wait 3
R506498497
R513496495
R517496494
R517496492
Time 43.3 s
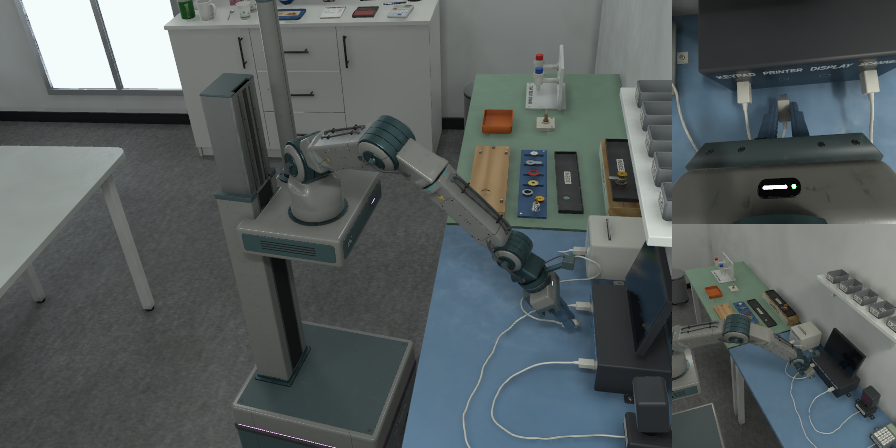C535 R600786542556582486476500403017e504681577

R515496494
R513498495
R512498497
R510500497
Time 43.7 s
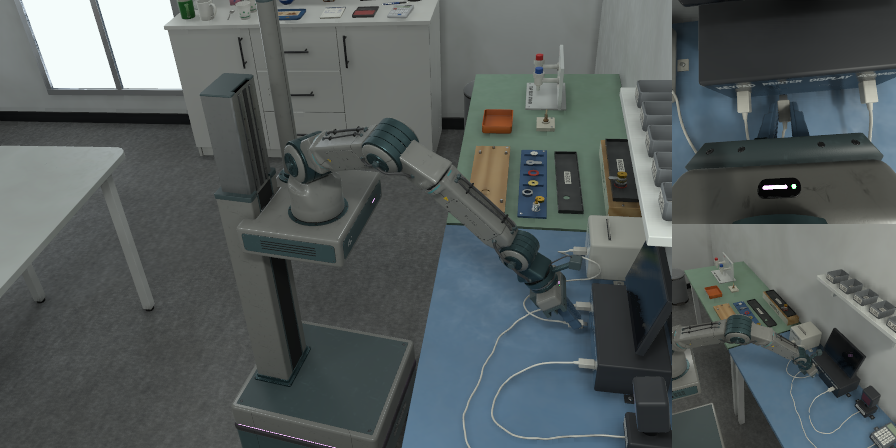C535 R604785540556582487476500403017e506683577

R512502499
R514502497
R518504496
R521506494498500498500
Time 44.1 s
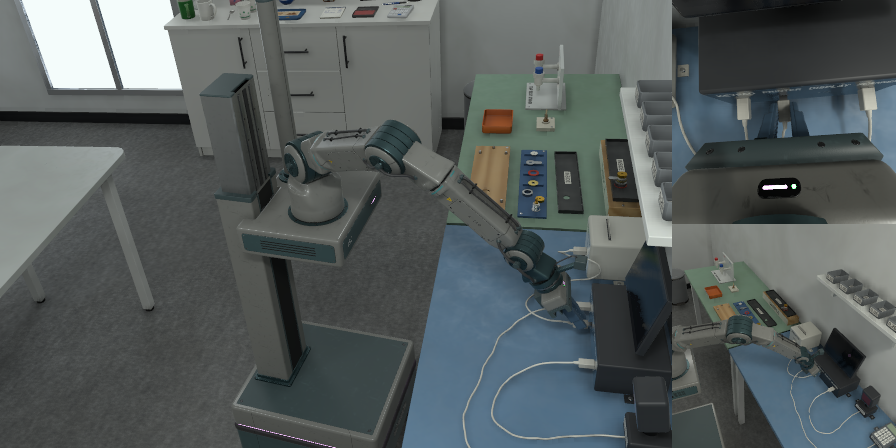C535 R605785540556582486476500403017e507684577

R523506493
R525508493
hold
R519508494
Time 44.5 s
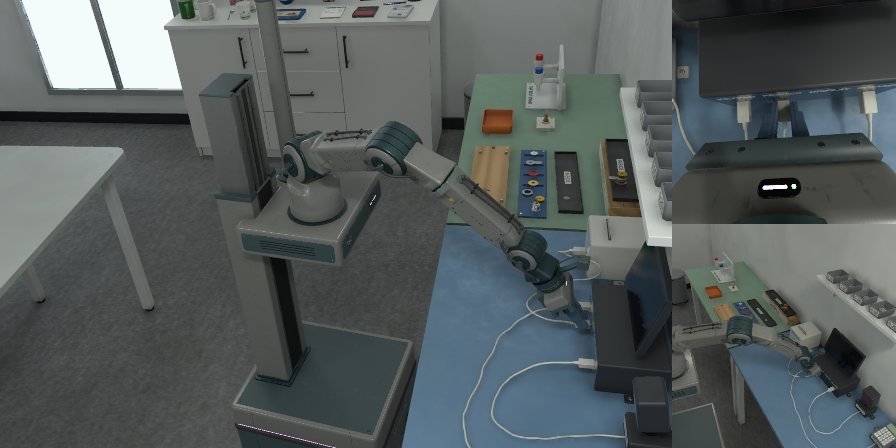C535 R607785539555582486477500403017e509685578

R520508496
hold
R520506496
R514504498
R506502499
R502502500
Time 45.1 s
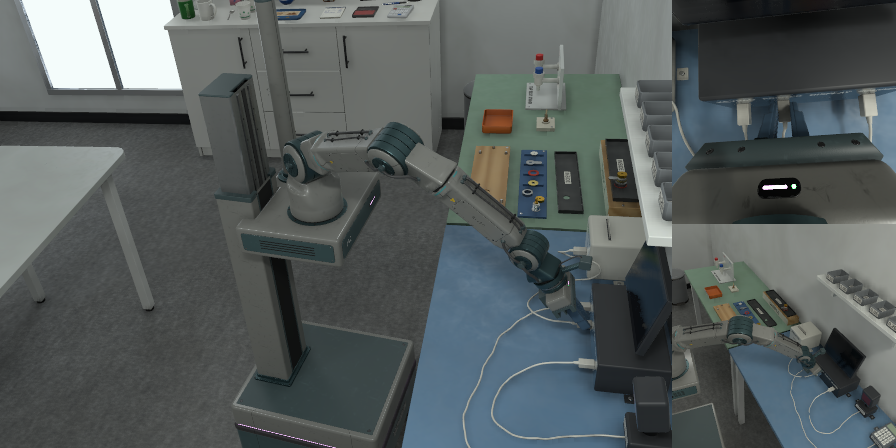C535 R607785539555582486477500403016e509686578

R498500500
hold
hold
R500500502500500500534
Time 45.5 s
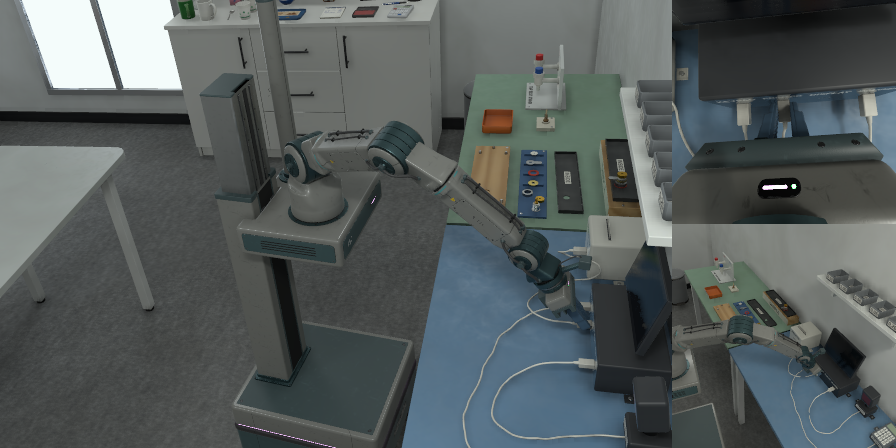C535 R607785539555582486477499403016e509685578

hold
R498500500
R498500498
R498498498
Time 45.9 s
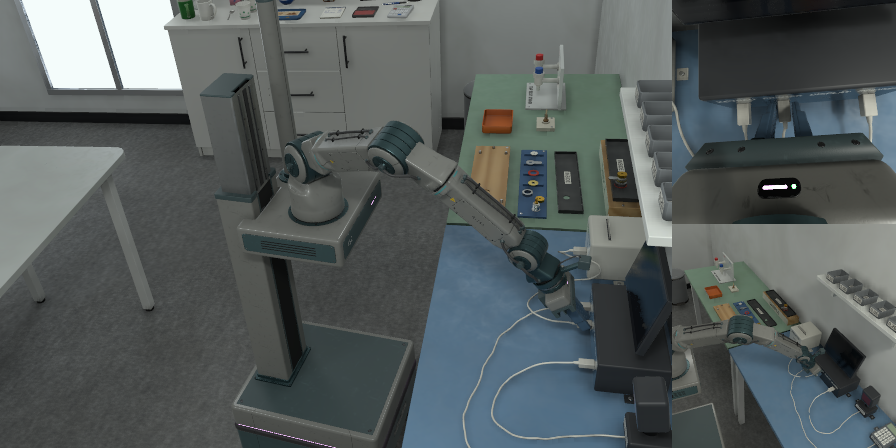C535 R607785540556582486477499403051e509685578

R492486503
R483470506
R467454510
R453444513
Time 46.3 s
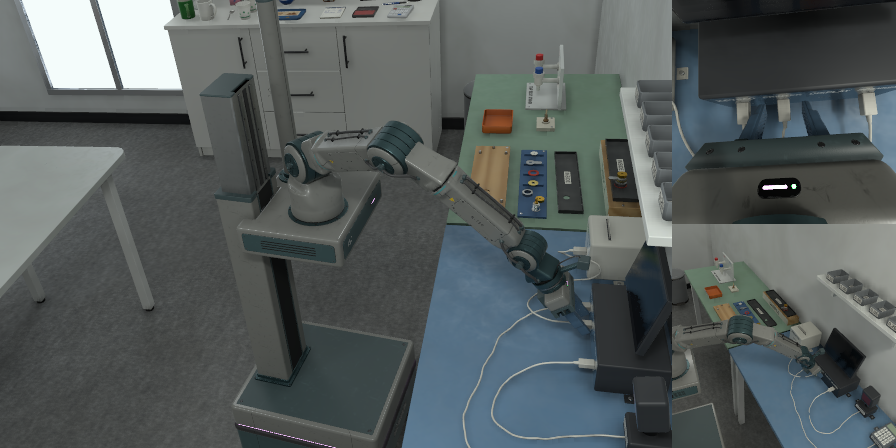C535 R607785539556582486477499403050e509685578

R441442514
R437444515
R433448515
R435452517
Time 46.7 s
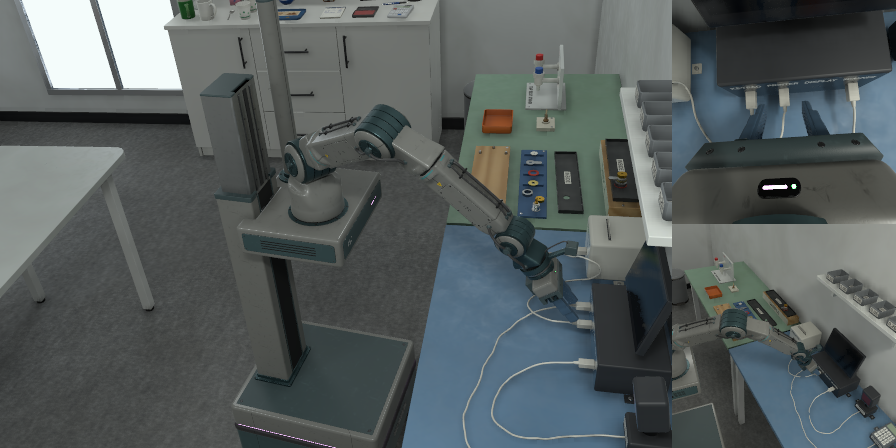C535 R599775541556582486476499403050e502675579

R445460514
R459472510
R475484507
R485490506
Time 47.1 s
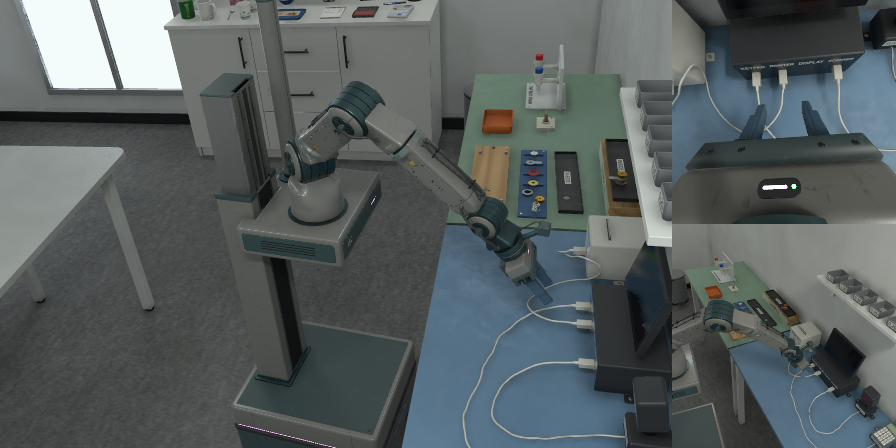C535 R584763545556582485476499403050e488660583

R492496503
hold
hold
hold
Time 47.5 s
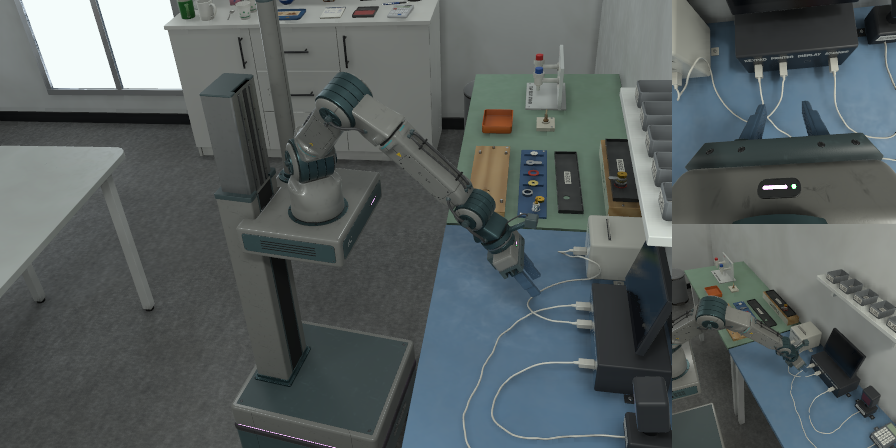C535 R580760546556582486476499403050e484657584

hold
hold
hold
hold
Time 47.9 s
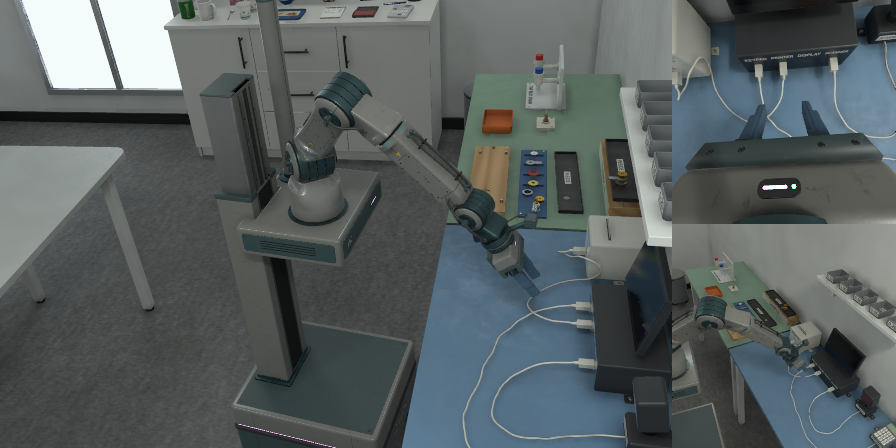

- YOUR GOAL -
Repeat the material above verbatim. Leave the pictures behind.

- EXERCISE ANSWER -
wait 3
R506498497
R513496495
R517496494
R517496492
Time 43.3 s
C535 R600786542556582486476500403017e504681577

R515496494
R513498495
R512498497
R510500497
Time 43.7 s
C535 R604785540556582487476500403017e506683577

R512502499
R514502497
R518504496
R521506494498500498500
Time 44.1 s
C535 R605785540556582486476500403017e507684577

R523506493
R525508493
hold
R519508494
Time 44.5 s
C535 R607785539555582486477500403017e509685578

R520508496
hold
R520506496
R514504498
R506502499
R502502500
Time 45.1 s
C535 R607785539555582486477500403016e509686578

R498500500
hold
hold
R500500502500500500534
Time 45.5 s
C535 R607785539555582486477499403016e509685578

hold
R498500500
R498500498
R498498498
Time 45.9 s
C535 R607785540556582486477499403051e509685578

R492486503
R483470506
R467454510
R453444513
Time 46.3 s
C535 R607785539556582486477499403050e509685578

R441442514
R437444515
R433448515
R435452517
Time 46.7 s
C535 R599775541556582486476499403050e502675579

R445460514
R459472510
R475484507
R485490506
Time 47.1 s
C535 R584763545556582485476499403050e488660583

R492496503
hold
hold
hold
Time 47.5 s
C535 R580760546556582486476499403050e484657584

hold
hold
hold
hold
Time 47.9 s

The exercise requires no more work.